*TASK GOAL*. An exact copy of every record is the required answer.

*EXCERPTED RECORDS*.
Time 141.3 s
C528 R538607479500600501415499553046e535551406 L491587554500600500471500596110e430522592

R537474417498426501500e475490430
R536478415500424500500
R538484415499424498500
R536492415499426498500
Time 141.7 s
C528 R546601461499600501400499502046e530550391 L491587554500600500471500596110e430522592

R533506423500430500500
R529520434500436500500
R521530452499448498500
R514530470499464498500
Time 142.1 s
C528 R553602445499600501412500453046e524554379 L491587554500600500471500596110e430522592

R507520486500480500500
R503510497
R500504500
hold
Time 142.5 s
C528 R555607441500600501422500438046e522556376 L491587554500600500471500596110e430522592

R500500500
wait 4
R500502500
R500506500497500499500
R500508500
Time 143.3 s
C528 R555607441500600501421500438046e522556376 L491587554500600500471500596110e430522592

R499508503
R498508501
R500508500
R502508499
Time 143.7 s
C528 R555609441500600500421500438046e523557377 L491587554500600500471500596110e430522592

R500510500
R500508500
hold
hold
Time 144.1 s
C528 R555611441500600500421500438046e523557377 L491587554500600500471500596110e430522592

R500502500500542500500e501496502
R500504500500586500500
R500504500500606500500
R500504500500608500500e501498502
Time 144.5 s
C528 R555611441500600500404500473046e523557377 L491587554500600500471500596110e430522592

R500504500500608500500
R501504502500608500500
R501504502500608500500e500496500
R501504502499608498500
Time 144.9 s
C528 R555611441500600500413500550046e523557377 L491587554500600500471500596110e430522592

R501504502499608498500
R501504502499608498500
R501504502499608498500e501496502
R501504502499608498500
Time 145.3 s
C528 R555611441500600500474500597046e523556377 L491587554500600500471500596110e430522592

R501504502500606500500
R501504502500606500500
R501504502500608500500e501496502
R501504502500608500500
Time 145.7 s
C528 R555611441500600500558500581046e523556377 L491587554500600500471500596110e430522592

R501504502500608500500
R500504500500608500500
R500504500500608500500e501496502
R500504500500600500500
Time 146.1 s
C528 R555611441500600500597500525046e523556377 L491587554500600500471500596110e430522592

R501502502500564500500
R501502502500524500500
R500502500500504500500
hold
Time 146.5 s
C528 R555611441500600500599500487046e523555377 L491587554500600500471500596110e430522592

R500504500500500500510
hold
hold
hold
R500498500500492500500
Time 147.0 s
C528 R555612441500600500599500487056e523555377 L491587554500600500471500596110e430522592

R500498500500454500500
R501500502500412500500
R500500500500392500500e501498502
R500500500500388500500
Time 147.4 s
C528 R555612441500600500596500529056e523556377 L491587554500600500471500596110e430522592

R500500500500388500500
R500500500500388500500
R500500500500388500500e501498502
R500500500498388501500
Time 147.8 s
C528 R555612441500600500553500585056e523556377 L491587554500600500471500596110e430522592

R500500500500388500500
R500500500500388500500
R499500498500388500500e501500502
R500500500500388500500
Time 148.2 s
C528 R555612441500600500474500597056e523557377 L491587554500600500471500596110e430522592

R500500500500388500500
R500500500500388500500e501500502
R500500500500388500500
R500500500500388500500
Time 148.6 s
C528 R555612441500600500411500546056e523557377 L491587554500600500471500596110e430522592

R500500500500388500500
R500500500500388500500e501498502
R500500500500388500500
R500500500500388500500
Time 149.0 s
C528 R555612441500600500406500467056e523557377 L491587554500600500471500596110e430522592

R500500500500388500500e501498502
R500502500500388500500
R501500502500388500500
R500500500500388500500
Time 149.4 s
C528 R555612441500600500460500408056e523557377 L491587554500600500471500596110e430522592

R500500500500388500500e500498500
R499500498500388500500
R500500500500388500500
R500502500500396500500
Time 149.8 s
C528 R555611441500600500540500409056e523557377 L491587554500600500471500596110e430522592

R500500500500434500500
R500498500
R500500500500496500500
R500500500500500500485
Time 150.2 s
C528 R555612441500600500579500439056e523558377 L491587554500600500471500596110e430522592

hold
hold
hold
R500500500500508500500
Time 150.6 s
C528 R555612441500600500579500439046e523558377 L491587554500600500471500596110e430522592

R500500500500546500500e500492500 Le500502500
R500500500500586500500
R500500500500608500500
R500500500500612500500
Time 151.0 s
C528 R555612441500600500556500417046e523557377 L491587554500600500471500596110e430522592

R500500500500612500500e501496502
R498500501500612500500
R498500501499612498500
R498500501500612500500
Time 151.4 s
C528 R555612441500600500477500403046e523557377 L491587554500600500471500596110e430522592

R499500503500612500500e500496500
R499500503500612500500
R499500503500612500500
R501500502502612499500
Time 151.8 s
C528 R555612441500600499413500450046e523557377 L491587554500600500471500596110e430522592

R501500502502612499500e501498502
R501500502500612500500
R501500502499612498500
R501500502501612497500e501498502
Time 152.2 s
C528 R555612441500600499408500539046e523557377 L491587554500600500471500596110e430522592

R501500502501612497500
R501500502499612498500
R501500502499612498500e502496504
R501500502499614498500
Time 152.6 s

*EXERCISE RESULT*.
Time 141.3 s
C528 R538607479500600501415499553046e535551406 L491587554500600500471500596110e430522592

R537474417498426501500e475490430
R536478415500424500500
R538484415499424498500
R536492415499426498500
Time 141.7 s
C528 R546601461499600501400499502046e530550391 L491587554500600500471500596110e430522592

R533506423500430500500
R529520434500436500500
R521530452499448498500
R514530470499464498500
Time 142.1 s
C528 R553602445499600501412500453046e524554379 L491587554500600500471500596110e430522592

R507520486500480500500
R503510497
R500504500
hold
Time 142.5 s
C528 R555607441500600501422500438046e522556376 L491587554500600500471500596110e430522592

R500500500
wait 4
R500502500
R500506500497500499500
R500508500
Time 143.3 s
C528 R555607441500600501421500438046e522556376 L491587554500600500471500596110e430522592

R499508503
R498508501
R500508500
R502508499
Time 143.7 s
C528 R555609441500600500421500438046e523557377 L491587554500600500471500596110e430522592

R500510500
R500508500
hold
hold
Time 144.1 s
C528 R555611441500600500421500438046e523557377 L491587554500600500471500596110e430522592

R500502500500542500500e501496502
R500504500500586500500
R500504500500606500500
R500504500500608500500e501498502
Time 144.5 s
C528 R555611441500600500404500473046e523557377 L491587554500600500471500596110e430522592

R500504500500608500500
R501504502500608500500
R501504502500608500500e500496500
R501504502499608498500
Time 144.9 s
C528 R555611441500600500413500550046e523557377 L491587554500600500471500596110e430522592

R501504502499608498500
R501504502499608498500
R501504502499608498500e501496502
R501504502499608498500
Time 145.3 s
C528 R555611441500600500474500597046e523556377 L491587554500600500471500596110e430522592

R501504502500606500500
R501504502500606500500
R501504502500608500500e501496502
R501504502500608500500
Time 145.7 s
C528 R555611441500600500558500581046e523556377 L491587554500600500471500596110e430522592

R501504502500608500500
R500504500500608500500
R500504500500608500500e501496502
R500504500500600500500
Time 146.1 s
C528 R555611441500600500597500525046e523556377 L491587554500600500471500596110e430522592

R501502502500564500500
R501502502500524500500
R500502500500504500500
hold
Time 146.5 s
C528 R555611441500600500599500487046e523555377 L491587554500600500471500596110e430522592

R500504500500500500510
hold
hold
hold
R500498500500492500500
Time 147.0 s
C528 R555612441500600500599500487056e523555377 L491587554500600500471500596110e430522592

R500498500500454500500
R501500502500412500500
R500500500500392500500e501498502
R500500500500388500500
Time 147.4 s
C528 R555612441500600500596500529056e523556377 L491587554500600500471500596110e430522592

R500500500500388500500
R500500500500388500500
R500500500500388500500e501498502
R500500500498388501500
Time 147.8 s
C528 R555612441500600500553500585056e523556377 L491587554500600500471500596110e430522592

R500500500500388500500
R500500500500388500500
R499500498500388500500e501500502
R500500500500388500500
Time 148.2 s
C528 R555612441500600500474500597056e523557377 L491587554500600500471500596110e430522592

R500500500500388500500
R500500500500388500500e501500502
R500500500500388500500
R500500500500388500500
Time 148.6 s
C528 R555612441500600500411500546056e523557377 L491587554500600500471500596110e430522592

R500500500500388500500
R500500500500388500500e501498502
R500500500500388500500
R500500500500388500500
Time 149.0 s
C528 R555612441500600500406500467056e523557377 L491587554500600500471500596110e430522592

R500500500500388500500e501498502
R500502500500388500500
R501500502500388500500
R500500500500388500500
Time 149.4 s
C528 R555612441500600500460500408056e523557377 L491587554500600500471500596110e430522592

R500500500500388500500e500498500
R499500498500388500500
R500500500500388500500
R500502500500396500500
Time 149.8 s
C528 R555611441500600500540500409056e523557377 L491587554500600500471500596110e430522592

R500500500500434500500
R500498500
R500500500500496500500
R500500500500500500485
Time 150.2 s
C528 R555612441500600500579500439056e523558377 L491587554500600500471500596110e430522592

hold
hold
hold
R500500500500508500500
Time 150.6 s
C528 R555612441500600500579500439046e523558377 L491587554500600500471500596110e430522592

R500500500500546500500e500492500 Le500502500
R500500500500586500500
R500500500500608500500
R500500500500612500500
Time 151.0 s
C528 R555612441500600500556500417046e523557377 L491587554500600500471500596110e430522592

R500500500500612500500e501496502
R498500501500612500500
R498500501499612498500
R498500501500612500500
Time 151.4 s
C528 R555612441500600500477500403046e523557377 L491587554500600500471500596110e430522592

R499500503500612500500e500496500
R499500503500612500500
R499500503500612500500
R501500502502612499500
Time 151.8 s
C528 R555612441500600499413500450046e523557377 L491587554500600500471500596110e430522592

R501500502502612499500e501498502
R501500502500612500500
R501500502499612498500
R501500502501612497500e501498502
Time 152.2 s
C528 R555612441500600499408500539046e523557377 L491587554500600500471500596110e430522592

R501500502501612497500
R501500502499612498500
R501500502499612498500e502496504
R501500502499614498500
Time 152.6 s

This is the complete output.